Солнце зашло, и на землю спустились вечерние сумерки. Большой двор синагоги кишел черной густой рокочущей толпой — она бурлила и кипела…
Внутри бет-га-мидраш тоже чернел от собравшегося народа. Там виднелись головы старцев и русые кудри детей, длинные бороды, черные, как вороново крыло, светлые, как лен, и огненные, как отполированная медь. Головы эти двигались и волновались, шеи вытягивались, бороды поднимались, глаза горели любопытством и жаждой впечатлений. Все происходило в полумраке. Огромный зал бет-га-мидраша был освещен только одной лампочкой, висевшей у входных дверей, и одной сальной свечкой, горевшей в медном подсвечнике на столе из простого дерева, за которым возле самой стены, высокой и голой, стоял деревянный стул. Это было место, с которого обыкновенно обращались к народу все, кто хотел ему что-нибудь сказать. У еврейского народа каждый человек, от наиболее почитаемого и старца до самого незначительного и молодого, имеет право голоса, и бет-га-мидраш — сохранившийся след высокодемократического духа, которым были проникнуты когда-то древние учреждения еврейского народа. Каждый, кто только происходит из дома Израиля, имеет право входить в эти стены, молиться, читать, говорить и поучать.
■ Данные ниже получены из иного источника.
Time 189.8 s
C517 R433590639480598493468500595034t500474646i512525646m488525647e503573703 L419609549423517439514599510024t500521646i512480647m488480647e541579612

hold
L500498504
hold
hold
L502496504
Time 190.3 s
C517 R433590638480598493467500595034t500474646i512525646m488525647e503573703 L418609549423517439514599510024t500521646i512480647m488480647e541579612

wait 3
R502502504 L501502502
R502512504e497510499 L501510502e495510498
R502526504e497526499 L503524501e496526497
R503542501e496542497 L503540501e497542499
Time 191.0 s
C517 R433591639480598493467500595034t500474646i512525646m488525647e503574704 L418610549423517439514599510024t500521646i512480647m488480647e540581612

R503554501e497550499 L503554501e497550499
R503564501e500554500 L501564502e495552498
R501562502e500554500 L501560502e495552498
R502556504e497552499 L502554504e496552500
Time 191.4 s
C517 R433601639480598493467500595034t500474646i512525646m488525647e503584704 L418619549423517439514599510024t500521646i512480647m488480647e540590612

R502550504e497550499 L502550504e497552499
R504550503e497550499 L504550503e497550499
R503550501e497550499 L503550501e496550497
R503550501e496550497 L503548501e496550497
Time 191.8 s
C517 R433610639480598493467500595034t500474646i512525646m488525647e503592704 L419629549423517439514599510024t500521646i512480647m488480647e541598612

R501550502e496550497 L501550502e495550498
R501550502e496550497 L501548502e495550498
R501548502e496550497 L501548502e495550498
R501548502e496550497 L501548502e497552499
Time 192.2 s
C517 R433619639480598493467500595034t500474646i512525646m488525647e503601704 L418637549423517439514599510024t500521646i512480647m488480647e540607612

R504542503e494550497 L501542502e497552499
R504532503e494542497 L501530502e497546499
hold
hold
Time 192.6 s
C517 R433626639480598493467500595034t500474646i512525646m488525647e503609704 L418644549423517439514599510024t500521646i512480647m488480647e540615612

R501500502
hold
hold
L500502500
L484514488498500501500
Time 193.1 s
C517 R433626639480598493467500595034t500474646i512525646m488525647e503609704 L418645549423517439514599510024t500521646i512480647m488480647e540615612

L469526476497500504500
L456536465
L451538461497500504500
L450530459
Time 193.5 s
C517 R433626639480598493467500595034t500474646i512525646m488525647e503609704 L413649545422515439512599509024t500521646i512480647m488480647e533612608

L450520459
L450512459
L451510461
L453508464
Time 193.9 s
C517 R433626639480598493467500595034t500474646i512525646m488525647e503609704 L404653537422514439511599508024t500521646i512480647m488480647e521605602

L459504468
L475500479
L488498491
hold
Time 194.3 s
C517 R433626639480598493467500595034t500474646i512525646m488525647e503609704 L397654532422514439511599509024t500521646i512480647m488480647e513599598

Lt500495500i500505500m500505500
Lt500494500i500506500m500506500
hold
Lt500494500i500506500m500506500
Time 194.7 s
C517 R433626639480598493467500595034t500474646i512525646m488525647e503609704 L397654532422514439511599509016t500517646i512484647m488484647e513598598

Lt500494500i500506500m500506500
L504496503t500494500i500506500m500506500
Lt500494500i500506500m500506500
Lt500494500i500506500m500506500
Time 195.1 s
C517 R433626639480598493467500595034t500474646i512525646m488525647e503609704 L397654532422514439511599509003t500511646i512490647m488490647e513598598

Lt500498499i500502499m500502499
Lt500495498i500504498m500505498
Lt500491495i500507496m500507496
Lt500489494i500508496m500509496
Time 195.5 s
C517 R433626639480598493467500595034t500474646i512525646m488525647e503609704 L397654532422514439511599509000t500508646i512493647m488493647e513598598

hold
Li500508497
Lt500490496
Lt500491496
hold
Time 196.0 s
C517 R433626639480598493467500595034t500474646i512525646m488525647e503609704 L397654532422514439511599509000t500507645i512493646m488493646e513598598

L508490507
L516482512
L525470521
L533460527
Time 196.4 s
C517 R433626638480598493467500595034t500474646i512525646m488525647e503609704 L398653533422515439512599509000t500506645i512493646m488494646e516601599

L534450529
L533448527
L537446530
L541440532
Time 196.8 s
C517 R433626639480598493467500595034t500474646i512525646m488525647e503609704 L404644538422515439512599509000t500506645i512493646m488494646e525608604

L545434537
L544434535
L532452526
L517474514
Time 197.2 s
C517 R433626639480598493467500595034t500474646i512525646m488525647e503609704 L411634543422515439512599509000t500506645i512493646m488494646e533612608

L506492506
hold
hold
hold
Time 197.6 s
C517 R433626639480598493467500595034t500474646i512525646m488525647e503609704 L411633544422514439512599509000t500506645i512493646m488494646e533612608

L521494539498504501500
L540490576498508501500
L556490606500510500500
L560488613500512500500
Люди, которые толпились не внутри здания, а возле его стен, часто оглядывались на бет-га-кагал, находившийся напротив. В этом месте заседаний административных и судебных властей общины тоже засветились тусклые и скупые огоньки. Над входными дверями была зажжена лампочка, а на длинном столе, неясно темневшем за большими стеклами окон, было поставлено несколько желтых коптящих свечей. Немного погодя на крыльцо бет-га-кагала стали всходить люди, хорошо известные всему шибовскому населению и пользовавшиеся среди него глубоким уважением. Поодиночке или по-двое стекались сюда судьи общины, совсем седые или седеющие мужи, почтенные отцы многочисленных семейств, состоятельные купцы или собственники владений в черте города. Их полагалось двенадцать; но на этот раз насчитали всего одиннадцать. Двенадцатым дайоном в Шибове был Рафаил Эзофович. В толпе зашептали, что дядя обвиняемого не может быть в числе судей; некоторые говорили, что он и сам не захотел. За дайонами показались кагальные. Среди них был морейне Кальман, появившийся с руками в карманах своего атласного кафтана и с вечной улыбкой сладкого блаженства на лице; был и Камионкер, лицо которого пожелтело и осунулось за последние дни; в его взгляде мелькали тревожные и острые огоньки, как у человека, которому грозит опасность. Последним появился Исаак Тодрос. Незаметно выйдя из низких дверей своей избушки, тщедушный, сгорбленный, он проскользнул в тени стен, окружавших двор, так быстро и тихо, что из толпы почти никто его не заметил.